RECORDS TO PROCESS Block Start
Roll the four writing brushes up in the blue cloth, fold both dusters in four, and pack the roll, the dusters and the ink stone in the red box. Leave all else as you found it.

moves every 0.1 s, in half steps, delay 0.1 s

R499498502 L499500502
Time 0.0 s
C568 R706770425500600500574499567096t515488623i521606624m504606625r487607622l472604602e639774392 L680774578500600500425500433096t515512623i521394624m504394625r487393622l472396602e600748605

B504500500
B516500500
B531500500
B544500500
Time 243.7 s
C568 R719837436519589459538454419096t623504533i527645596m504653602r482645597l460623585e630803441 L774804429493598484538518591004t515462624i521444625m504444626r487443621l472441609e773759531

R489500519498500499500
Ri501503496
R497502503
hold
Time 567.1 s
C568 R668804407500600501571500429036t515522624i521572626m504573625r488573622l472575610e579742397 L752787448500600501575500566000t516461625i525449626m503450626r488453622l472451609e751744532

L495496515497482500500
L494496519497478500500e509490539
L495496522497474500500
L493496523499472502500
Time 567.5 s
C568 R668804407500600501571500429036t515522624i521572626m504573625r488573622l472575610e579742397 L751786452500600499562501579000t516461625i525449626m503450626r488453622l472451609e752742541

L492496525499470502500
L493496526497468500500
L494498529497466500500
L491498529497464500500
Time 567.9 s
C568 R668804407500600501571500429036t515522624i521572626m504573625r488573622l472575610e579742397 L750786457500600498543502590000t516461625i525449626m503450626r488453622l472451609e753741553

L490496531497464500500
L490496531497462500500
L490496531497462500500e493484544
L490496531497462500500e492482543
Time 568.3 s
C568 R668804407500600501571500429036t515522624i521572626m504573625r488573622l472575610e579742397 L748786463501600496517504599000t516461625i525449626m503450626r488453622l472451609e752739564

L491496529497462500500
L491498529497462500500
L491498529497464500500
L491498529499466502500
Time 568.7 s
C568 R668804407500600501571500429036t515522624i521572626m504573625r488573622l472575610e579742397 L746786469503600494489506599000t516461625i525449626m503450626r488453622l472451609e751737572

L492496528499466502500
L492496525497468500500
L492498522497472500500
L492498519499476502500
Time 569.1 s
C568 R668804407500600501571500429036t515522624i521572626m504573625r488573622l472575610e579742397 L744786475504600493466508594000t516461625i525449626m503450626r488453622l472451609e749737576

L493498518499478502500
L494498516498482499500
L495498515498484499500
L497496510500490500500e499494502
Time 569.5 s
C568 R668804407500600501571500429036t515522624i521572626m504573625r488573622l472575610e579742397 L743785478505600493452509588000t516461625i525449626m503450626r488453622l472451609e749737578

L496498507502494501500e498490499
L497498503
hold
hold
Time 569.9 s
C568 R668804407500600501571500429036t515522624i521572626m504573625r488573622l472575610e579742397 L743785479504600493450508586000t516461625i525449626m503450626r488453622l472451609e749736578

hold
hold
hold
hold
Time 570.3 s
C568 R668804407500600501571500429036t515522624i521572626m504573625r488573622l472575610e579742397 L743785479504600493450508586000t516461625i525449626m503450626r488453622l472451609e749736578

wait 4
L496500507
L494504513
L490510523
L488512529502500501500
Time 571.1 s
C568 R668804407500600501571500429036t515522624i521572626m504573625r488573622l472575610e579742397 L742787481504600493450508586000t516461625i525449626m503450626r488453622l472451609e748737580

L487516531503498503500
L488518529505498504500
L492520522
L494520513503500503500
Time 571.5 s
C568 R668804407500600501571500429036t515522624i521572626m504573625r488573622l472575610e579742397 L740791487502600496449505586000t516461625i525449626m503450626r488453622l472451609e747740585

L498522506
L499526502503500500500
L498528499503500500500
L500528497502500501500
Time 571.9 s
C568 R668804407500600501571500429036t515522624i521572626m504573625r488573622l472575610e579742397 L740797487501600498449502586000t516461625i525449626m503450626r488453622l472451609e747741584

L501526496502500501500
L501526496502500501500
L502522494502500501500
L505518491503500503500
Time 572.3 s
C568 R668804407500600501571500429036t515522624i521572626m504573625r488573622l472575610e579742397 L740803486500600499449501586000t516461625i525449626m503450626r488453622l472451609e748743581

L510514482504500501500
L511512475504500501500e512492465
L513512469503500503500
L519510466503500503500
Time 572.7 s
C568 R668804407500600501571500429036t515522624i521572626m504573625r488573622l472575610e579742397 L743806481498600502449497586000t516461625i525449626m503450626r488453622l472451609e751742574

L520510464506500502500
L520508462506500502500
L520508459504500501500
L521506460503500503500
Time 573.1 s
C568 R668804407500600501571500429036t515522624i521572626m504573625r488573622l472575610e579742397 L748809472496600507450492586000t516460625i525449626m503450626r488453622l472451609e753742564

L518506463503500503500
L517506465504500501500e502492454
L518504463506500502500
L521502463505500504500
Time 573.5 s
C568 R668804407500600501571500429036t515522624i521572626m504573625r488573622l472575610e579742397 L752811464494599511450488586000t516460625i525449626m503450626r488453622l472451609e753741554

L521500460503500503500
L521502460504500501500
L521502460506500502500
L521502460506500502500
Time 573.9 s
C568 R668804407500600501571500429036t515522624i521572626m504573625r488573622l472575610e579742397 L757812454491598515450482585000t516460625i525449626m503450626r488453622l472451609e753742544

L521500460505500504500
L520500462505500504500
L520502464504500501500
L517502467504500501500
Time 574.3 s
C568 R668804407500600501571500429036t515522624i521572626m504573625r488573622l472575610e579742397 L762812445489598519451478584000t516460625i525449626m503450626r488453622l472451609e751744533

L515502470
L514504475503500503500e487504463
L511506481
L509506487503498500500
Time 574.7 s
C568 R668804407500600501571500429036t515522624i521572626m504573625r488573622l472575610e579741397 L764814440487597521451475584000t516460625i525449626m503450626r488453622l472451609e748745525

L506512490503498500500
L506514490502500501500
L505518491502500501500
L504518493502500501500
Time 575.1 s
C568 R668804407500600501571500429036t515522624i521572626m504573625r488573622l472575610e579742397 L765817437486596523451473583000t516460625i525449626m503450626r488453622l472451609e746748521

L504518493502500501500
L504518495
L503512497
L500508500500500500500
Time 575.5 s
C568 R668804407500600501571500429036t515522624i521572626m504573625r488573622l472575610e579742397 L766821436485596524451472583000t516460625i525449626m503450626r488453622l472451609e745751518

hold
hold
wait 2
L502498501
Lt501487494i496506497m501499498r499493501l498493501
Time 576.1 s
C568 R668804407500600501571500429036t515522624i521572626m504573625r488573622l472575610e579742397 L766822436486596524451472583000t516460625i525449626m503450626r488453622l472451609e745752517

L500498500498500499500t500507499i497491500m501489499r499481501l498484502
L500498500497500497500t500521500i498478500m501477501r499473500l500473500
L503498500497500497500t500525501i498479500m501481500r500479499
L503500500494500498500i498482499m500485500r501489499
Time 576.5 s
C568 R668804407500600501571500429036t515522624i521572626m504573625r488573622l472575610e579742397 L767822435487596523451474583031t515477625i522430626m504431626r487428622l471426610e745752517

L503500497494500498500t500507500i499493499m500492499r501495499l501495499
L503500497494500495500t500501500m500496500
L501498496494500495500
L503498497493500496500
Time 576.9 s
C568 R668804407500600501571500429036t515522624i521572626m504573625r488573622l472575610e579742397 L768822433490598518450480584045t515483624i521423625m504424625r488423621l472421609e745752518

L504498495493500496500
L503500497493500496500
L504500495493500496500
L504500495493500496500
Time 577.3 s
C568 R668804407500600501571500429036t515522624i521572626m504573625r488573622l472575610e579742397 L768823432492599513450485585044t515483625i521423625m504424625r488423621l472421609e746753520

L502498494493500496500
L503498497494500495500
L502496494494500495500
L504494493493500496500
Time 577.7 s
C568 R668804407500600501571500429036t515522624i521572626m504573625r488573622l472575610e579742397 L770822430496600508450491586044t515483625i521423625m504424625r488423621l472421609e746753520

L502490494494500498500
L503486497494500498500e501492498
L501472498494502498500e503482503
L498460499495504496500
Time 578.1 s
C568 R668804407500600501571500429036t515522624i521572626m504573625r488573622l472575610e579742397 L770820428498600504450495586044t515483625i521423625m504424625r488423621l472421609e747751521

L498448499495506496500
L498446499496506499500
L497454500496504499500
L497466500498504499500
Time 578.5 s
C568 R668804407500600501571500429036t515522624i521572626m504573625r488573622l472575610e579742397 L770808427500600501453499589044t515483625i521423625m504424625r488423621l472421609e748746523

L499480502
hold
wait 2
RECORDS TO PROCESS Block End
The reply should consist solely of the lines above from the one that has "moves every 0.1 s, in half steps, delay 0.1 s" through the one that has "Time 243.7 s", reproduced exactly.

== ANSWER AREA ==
moves every 0.1 s, in half steps, delay 0.1 s

R499498502 L499500502
Time 0.0 s
C568 R706770425500600500574499567096t515488623i521606624m504606625r487607622l472604602e639774392 L680774578500600500425500433096t515512623i521394624m504394625r487393622l472396602e600748605

B504500500
B516500500
B531500500
B544500500
Time 243.7 s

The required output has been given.